Akgün, şu an için Türkiye açısından çok olumsuz bir etkinin söz konusu olmadığını ancak 6 ve üzeri büyüklükteki bir depremin kıyılarda hissedilebileceğini ifade etti.
Deprem hareketliliğine ilişkin değerlendirmelerde bulunan Akgün, bölgede doğal jeolojik koşulların depremleri tetikleyebilecek bir yapıya sahip olduğunu dile getirdi. "Elimize ulaşan güncel verilere göre buna 'deprem fırtınası' denebilir. Birbirine yakın belirli büyüklüklerdeki peşi sıra olan depremlerden bahsediyoruz. Burada volkanik aktivitenin taze olduğunu biliyoruz. Volkanik aktivitenin gelişmeye başlamasının bu depremlere neden olduğuna dair bir veri yok elimizde. Olursa da şaşırmayız çünkü alan, aktif volkanizmayı geliştirebilecek bir alan. Bu sönümlenebilir de bir miktar artabilir de. Net bir şey söylemek mümkün değil. Sürekli gözlemleyerek tetikte olmak önemli" dedi.
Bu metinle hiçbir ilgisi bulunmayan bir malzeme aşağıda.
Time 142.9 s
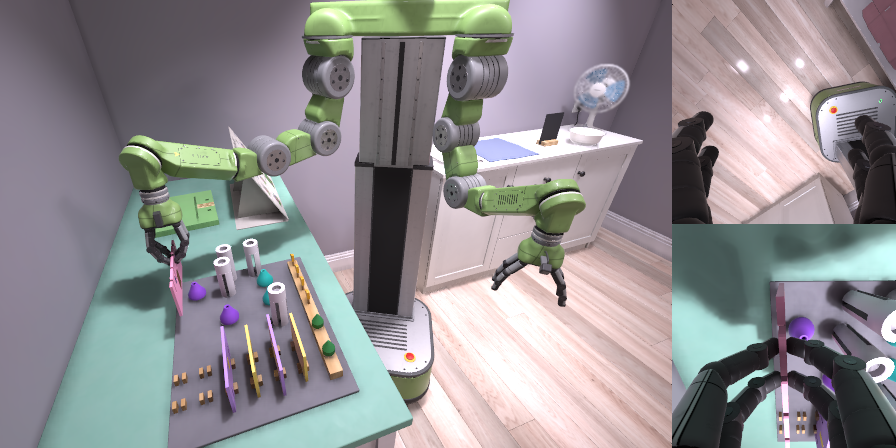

Tsunami riski konusunda da açıklama yapan Akgün, "Tsunami gelişebilmesi için 6'nın üzerinde bir deprem olması beklenir. 4,5 ve 5 büyüklüğünde depremlerde de dalga yükselir, kıyıya vurur ama çok hasar yaratacak boyutta değildir. Hasar olması için büyüklüğünün 7'ye yakın olması lazım" ifadelerini kullandı.
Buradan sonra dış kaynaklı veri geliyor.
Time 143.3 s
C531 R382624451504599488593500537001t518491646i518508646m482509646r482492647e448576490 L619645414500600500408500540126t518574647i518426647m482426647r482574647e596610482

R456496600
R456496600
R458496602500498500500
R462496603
Bölgenin her zaman 7 büyüklüğünde deprem üretebilecek potansiyele sahip olduğuna dikkat çeken Akgün, "Kıyılarımızda oluşabilecek etki, depremlerin büyüklükleriyle orantılı. Buradaki 4 ila 4,8 arasında olan depremler, ülkemize 170 kilometre uzaklıkta meydana geliyor. Bunlar bizim nispeten 'küçük' ve 'orta' arasında sayabileceğimiz depremler. Ülkemiz için çok olumsuz bir etkisinden söz edemeyiz. Fakat 6 ve üzeri bir depremi kıyılarımızda hissetmemiz mümkün. Oluşabilecek her türlü duruma karşı AFAD olarak her 15 dakikada bir deprem çözümlemesi yapıyoruz, anlık gözlemliyoruz. Buna karşı ülke bazında eylem planlarımız var" dedi.